Students there, mostly Americans, were arming themselves with knives, sticks and pepper spray against looters, said Sonya Lazarevic, 36, from New York City. "We don't feel safe," she said on a bad telephone line.

When Organ wandered downtown after the hurricane passed, she said she saw bands of men carrying machetes looting a hardware store. She said she saw a bank with glass facade intact on her way down that was totally smashed when she returned.

In St. George's, looters smashed shop windows and cleared out a huge dry goods warehouse filled with rice, sugar, flour, butter and soap.
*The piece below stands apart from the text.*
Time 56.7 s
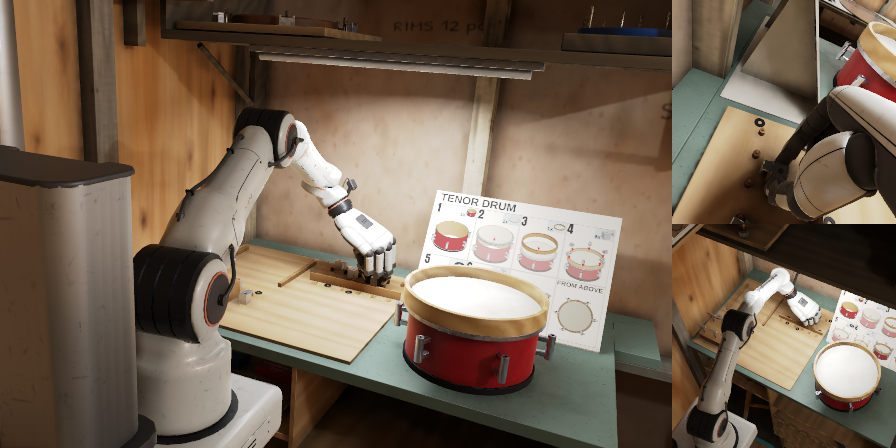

Damage widespread in other places
Elsewhere, Ivan pulverized concrete homes into piles of rubble and tore away hundreds of landmark red zinc roofs.

Its howling winds and drenching rains also flooded parts of Venezuela's north coast, and a 32-year-old man died after battering waves engulfed a kiosk.
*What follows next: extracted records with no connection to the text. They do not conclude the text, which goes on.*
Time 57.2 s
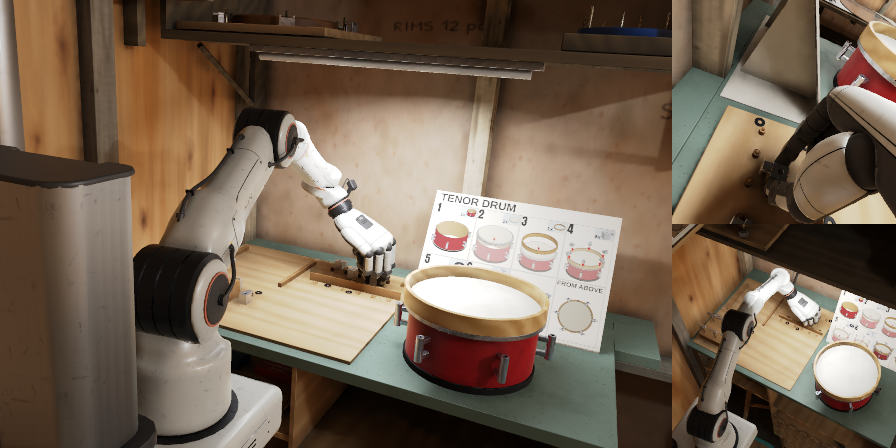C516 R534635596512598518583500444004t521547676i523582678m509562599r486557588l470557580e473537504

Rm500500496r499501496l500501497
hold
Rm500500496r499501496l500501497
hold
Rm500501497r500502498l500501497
In Tobago, officials reported a 32-year-old pregnant woman died when a 40-foot palm tree fell into her home, pinning her to her bed.

A 75-year-old Canadian woman was found drowned in a canal swollen by flood waters in Barbados. Neighbors said the Toronto native, who had lived in Barbados for 30 years, braved the storm to search for her cat.

A meteorologist at the Miami center, Hugh Cobb, said that if Ivan hits Jamaica, it could be more destructive than Hurricane Gilbert, which was only Category 3 when it devastated the island in 1988.

Jamaica posted a hurricane warning Thursday morning. Government schools were closed and fishermen advised to pull their skiffs ashore and head for dry land. Haiti's southwest remained on hurricane watch and tropical storm warning. Dominican Republic was under hurricane watch and tropical storm warning for the Barahona peninsula with a tropical storm watch over the southwest coast. Cayman Islands posted a hurricane watch as did Cuba for central and eastern parts of the island.

At 5 p.m. EDT, Ivan was centered about 350 miles southeast of Kingston, Jamaica. Hurricane-force winds extended up to 35 miles and tropical storm-force winds another 175 miles. Ivan was moving west-northwest at 15 mph.

The U.S. National Hurricane Center in Miami warned it was riling large and dangerous battering waves and rain that could cause life-threatening flash floods and mudslides.

Ivan became the fourth major hurricane of a busy Atlantic season Sunday.